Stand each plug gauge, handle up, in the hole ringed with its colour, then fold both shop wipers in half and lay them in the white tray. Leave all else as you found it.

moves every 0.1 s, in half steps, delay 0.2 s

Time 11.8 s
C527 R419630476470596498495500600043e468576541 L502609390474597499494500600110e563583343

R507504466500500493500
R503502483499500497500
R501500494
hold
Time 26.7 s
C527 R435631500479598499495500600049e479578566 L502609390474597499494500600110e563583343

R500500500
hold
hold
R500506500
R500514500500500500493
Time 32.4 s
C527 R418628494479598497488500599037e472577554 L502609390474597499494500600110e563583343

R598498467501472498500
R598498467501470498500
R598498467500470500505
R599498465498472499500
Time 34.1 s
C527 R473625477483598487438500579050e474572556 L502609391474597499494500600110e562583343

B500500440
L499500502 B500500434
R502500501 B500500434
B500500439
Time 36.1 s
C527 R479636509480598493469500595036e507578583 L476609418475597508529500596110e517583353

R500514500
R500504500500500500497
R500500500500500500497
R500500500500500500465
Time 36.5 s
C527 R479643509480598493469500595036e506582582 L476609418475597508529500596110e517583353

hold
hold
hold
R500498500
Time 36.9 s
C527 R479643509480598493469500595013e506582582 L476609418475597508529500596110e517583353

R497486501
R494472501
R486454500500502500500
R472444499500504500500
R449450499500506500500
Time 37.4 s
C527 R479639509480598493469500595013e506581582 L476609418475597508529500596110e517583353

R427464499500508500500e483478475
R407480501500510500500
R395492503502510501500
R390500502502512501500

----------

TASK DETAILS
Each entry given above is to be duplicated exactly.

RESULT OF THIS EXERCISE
Stand each plug gauge, handle up, in the hole ringed with its colour, then fold both shop wipers in half and lay them in the white tray. Leave all else as you found it.

moves every 0.1 s, in half steps, delay 0.2 s

Time 11.8 s
C527 R419630476470596498495500600043e468576541 L502609390474597499494500600110e563583343

R507504466500500493500
R503502483499500497500
R501500494
hold
Time 26.7 s
C527 R435631500479598499495500600049e479578566 L502609390474597499494500600110e563583343

R500500500
hold
hold
R500506500
R500514500500500500493
Time 32.4 s
C527 R418628494479598497488500599037e472577554 L502609390474597499494500600110e563583343

R598498467501472498500
R598498467501470498500
R598498467500470500505
R599498465498472499500
Time 34.1 s
C527 R473625477483598487438500579050e474572556 L502609391474597499494500600110e562583343

B500500440
L499500502 B500500434
R502500501 B500500434
B500500439
Time 36.1 s
C527 R479636509480598493469500595036e507578583 L476609418475597508529500596110e517583353

R500514500
R500504500500500500497
R500500500500500500497
R500500500500500500465
Time 36.5 s
C527 R479643509480598493469500595036e506582582 L476609418475597508529500596110e517583353

hold
hold
hold
R500498500
Time 36.9 s
C527 R479643509480598493469500595013e506582582 L476609418475597508529500596110e517583353

R497486501
R494472501
R486454500500502500500
R472444499500504500500
R449450499500506500500
Time 37.4 s
C527 R479639509480598493469500595013e506581582 L476609418475597508529500596110e517583353

R427464499500508500500e483478475
R407480501500510500500
R395492503502510501500
R390500502502512501500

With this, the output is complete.